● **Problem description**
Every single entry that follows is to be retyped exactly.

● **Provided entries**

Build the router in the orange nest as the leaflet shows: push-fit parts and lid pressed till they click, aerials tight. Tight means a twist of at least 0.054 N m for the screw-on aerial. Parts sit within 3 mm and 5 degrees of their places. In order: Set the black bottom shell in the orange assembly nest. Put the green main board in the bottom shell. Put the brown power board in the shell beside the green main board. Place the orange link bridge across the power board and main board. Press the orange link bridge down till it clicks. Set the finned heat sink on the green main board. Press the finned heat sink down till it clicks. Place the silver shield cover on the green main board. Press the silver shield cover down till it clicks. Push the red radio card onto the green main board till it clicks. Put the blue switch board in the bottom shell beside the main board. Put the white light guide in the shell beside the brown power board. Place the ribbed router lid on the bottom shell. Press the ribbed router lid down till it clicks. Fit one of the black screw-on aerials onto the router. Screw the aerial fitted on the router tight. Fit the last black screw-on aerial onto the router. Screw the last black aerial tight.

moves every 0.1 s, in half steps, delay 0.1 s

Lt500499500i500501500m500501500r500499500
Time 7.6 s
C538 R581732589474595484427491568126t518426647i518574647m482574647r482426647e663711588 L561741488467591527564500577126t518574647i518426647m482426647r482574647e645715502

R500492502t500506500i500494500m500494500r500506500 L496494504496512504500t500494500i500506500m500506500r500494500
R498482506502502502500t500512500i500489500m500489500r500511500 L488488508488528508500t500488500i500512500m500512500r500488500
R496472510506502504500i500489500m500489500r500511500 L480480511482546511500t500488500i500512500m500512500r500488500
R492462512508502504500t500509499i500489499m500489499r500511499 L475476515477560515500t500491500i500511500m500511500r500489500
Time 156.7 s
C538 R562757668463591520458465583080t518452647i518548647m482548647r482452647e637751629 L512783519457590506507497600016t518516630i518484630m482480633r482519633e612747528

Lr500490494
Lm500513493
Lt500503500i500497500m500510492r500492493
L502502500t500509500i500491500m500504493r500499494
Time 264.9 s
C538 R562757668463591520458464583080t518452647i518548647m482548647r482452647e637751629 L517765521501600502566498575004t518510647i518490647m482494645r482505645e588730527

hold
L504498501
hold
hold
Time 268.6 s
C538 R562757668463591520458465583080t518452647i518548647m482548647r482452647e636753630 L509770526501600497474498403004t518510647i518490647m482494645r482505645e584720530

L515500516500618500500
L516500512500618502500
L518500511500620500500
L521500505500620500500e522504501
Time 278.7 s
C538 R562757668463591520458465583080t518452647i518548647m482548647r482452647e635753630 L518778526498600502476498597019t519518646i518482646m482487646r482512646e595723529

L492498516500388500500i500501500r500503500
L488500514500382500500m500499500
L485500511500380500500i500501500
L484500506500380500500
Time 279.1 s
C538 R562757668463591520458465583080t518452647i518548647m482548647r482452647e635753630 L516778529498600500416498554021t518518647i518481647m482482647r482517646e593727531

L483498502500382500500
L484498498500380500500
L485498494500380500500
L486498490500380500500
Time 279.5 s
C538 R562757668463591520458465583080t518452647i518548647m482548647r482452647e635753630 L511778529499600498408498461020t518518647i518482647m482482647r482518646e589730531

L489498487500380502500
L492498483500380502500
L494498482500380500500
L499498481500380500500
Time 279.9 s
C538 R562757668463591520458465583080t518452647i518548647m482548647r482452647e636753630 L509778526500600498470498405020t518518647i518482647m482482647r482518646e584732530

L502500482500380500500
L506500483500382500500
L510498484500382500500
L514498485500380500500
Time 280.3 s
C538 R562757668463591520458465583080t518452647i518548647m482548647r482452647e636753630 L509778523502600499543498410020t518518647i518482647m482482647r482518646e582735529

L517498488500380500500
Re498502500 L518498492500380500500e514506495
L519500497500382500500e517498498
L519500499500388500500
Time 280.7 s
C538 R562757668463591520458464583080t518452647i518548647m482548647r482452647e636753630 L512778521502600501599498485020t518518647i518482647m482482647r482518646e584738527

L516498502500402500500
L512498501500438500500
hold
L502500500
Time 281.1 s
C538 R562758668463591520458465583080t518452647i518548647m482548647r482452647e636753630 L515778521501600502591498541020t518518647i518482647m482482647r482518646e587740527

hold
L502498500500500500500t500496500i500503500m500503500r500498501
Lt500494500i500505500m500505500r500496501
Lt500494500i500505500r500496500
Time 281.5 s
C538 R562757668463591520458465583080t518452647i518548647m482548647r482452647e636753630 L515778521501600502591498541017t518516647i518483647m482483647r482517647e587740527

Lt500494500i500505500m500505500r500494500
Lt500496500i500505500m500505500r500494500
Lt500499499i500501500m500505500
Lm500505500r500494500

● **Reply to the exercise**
Build the router in the orange nest as the leaflet shows: push-fit parts and lid pressed till they click, aerials tight. Tight means a twist of at least 0.054 N m for the screw-on aerial. Parts sit within 3 mm and 5 degrees of their places. In order: Set the black bottom shell in the orange assembly nest. Put the green main board in the bottom shell. Put the brown power board in the shell beside the green main board. Place the orange link bridge across the power board and main board. Press the orange link bridge down till it clicks. Set the finned heat sink on the green main board. Press the finned heat sink down till it clicks. Place the silver shield cover on the green main board. Press the silver shield cover down till it clicks. Push the red radio card onto the green main board till it clicks. Put the blue switch board in the bottom shell beside the main board. Put the white light guide in the shell beside the brown power board. Place the ribbed router lid on the bottom shell. Press the ribbed router lid down till it clicks. Fit one of the black screw-on aerials onto the router. Screw the aerial fitted on the router tight. Fit the last black screw-on aerial onto the router. Screw the last black aerial tight.

moves every 0.1 s, in half steps, delay 0.1 s

Lt500499500i500501500m500501500r500499500
Time 7.6 s
C538 R581732589474595484427491568126t518426647i518574647m482574647r482426647e663711588 L561741488467591527564500577126t518574647i518426647m482426647r482574647e645715502

R500492502t500506500i500494500m500494500r500506500 L496494504496512504500t500494500i500506500m500506500r500494500
R498482506502502502500t500512500i500489500m500489500r500511500 L488488508488528508500t500488500i500512500m500512500r500488500
R496472510506502504500i500489500m500489500r500511500 L480480511482546511500t500488500i500512500m500512500r500488500
R492462512508502504500t500509499i500489499m500489499r500511499 L475476515477560515500t500491500i500511500m500511500r500489500
Time 156.7 s
C538 R562757668463591520458465583080t518452647i518548647m482548647r482452647e637751629 L512783519457590506507497600016t518516630i518484630m482480633r482519633e612747528

Lr500490494
Lm500513493
Lt500503500i500497500m500510492r500492493
L502502500t500509500i500491500m500504493r500499494
Time 264.9 s
C538 R562757668463591520458464583080t518452647i518548647m482548647r482452647e637751629 L517765521501600502566498575004t518510647i518490647m482494645r482505645e588730527

hold
L504498501
hold
hold
Time 268.6 s
C538 R562757668463591520458465583080t518452647i518548647m482548647r482452647e636753630 L509770526501600497474498403004t518510647i518490647m482494645r482505645e584720530

L515500516500618500500
L516500512500618502500
L518500511500620500500
L521500505500620500500e522504501
Time 278.7 s
C538 R562757668463591520458465583080t518452647i518548647m482548647r482452647e635753630 L518778526498600502476498597019t519518646i518482646m482487646r482512646e595723529

L492498516500388500500i500501500r500503500
L488500514500382500500m500499500
L485500511500380500500i500501500
L484500506500380500500
Time 279.1 s
C538 R562757668463591520458465583080t518452647i518548647m482548647r482452647e635753630 L516778529498600500416498554021t518518647i518481647m482482647r482517646e593727531

L483498502500382500500
L484498498500380500500
L485498494500380500500
L486498490500380500500
Time 279.5 s
C538 R562757668463591520458465583080t518452647i518548647m482548647r482452647e635753630 L511778529499600498408498461020t518518647i518482647m482482647r482518646e589730531

L489498487500380502500
L492498483500380502500
L494498482500380500500
L499498481500380500500
Time 279.9 s
C538 R562757668463591520458465583080t518452647i518548647m482548647r482452647e636753630 L509778526500600498470498405020t518518647i518482647m482482647r482518646e584732530

L502500482500380500500
L506500483500382500500
L510498484500382500500
L514498485500380500500
Time 280.3 s
C538 R562757668463591520458465583080t518452647i518548647m482548647r482452647e636753630 L509778523502600499543498410020t518518647i518482647m482482647r482518646e582735529

L517498488500380500500
Re498502500 L518498492500380500500e514506495
L519500497500382500500e517498498
L519500499500388500500
Time 280.7 s
C538 R562757668463591520458464583080t518452647i518548647m482548647r482452647e636753630 L512778521502600501599498485020t518518647i518482647m482482647r482518646e584738527

L516498502500402500500
L512498501500438500500
hold
L502500500
Time 281.1 s
C538 R562758668463591520458465583080t518452647i518548647m482548647r482452647e636753630 L515778521501600502591498541020t518518647i518482647m482482647r482518646e587740527

hold
L502498500500500500500t500496500i500503500m500503500r500498501
Lt500494500i500505500m500505500r500496501
Lt500494500i500505500r500496500
Time 281.5 s
C538 R562757668463591520458465583080t518452647i518548647m482548647r482452647e636753630 L515778521501600502591498541017t518516647i518483647m482483647r482517647e587740527

Lt500494500i500505500m500505500r500494500
Lt500496500i500505500m500505500r500494500
Lt500499499i500501500m500505500
Lm500505500r500494500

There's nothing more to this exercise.